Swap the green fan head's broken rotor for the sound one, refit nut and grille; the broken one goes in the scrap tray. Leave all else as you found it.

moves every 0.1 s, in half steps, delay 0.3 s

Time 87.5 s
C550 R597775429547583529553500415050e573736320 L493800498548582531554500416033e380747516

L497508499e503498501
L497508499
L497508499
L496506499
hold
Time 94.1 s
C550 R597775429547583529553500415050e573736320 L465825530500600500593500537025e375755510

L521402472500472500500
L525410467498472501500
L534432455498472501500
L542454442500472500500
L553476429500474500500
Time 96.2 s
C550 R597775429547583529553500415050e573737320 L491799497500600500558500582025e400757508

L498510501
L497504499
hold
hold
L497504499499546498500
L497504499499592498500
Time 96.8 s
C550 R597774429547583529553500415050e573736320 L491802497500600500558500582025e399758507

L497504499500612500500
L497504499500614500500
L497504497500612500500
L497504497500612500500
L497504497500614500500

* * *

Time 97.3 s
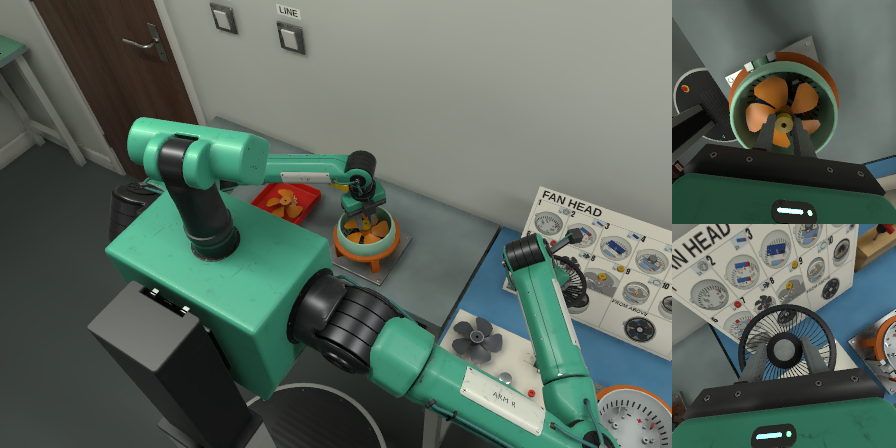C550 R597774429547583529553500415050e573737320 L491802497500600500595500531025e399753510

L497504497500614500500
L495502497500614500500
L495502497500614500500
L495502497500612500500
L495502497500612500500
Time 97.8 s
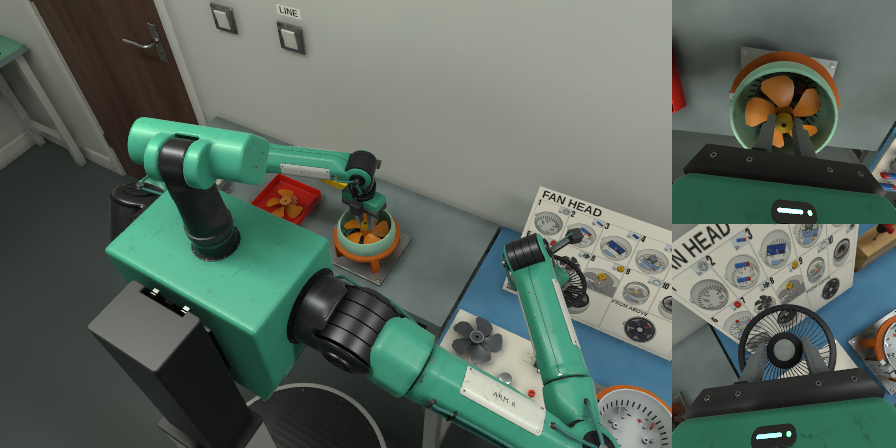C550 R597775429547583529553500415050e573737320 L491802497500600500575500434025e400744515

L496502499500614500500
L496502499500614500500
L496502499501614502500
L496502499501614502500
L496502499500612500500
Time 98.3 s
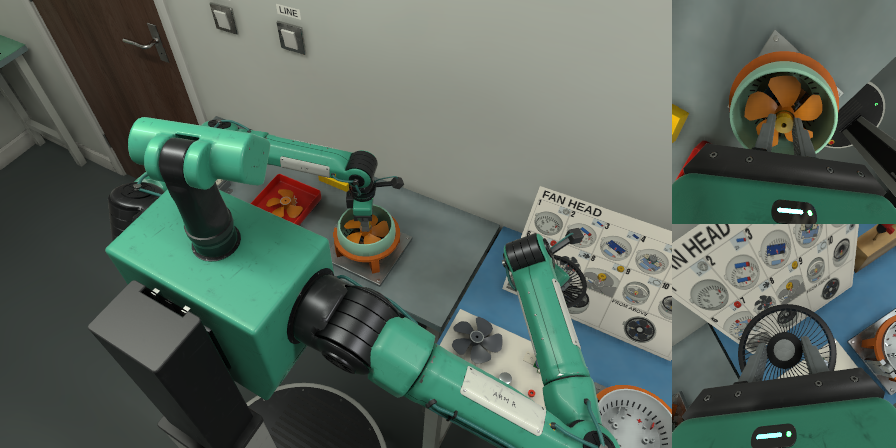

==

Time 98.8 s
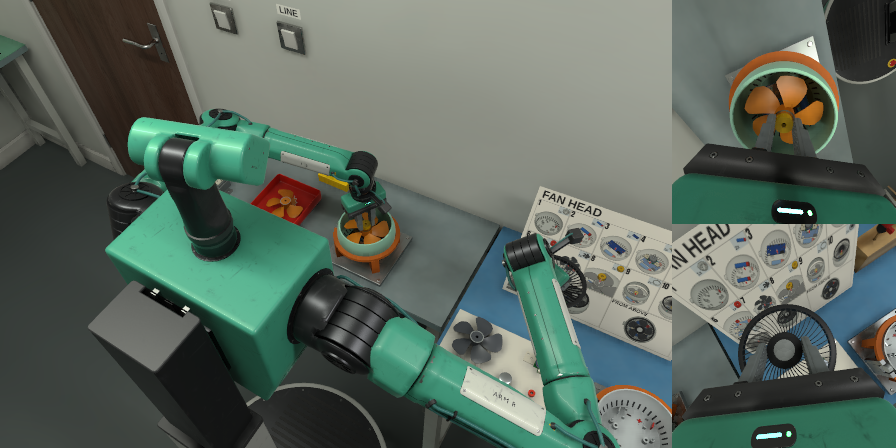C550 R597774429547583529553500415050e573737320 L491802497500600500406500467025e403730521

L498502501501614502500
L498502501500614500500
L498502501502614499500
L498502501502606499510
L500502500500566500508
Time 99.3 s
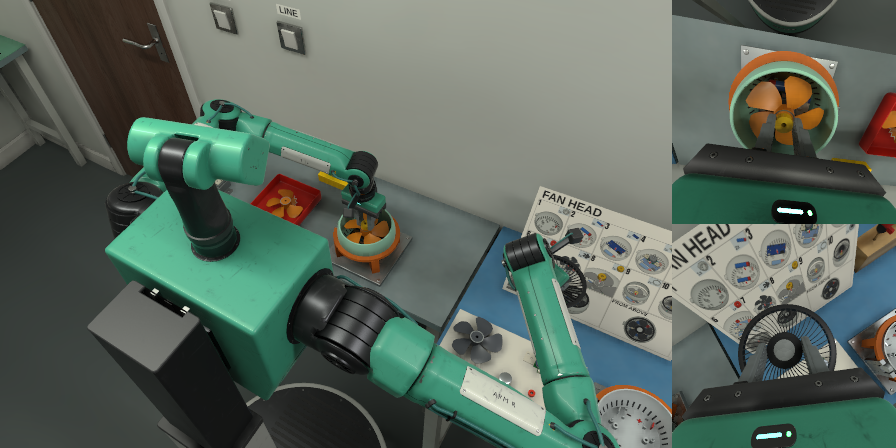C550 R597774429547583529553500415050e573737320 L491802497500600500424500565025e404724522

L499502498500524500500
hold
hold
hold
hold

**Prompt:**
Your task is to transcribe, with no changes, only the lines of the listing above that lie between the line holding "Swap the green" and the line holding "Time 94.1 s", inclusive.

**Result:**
Swap the green fan head's broken rotor for the sound one, refit nut and grille; the broken one goes in the scrap tray. Leave all else as you found it.

moves every 0.1 s, in half steps, delay 0.3 s

Time 87.5 s
C550 R597775429547583529553500415050e573736320 L493800498548582531554500416033e380747516

L497508499e503498501
L497508499
L497508499
L496506499
hold
Time 94.1 s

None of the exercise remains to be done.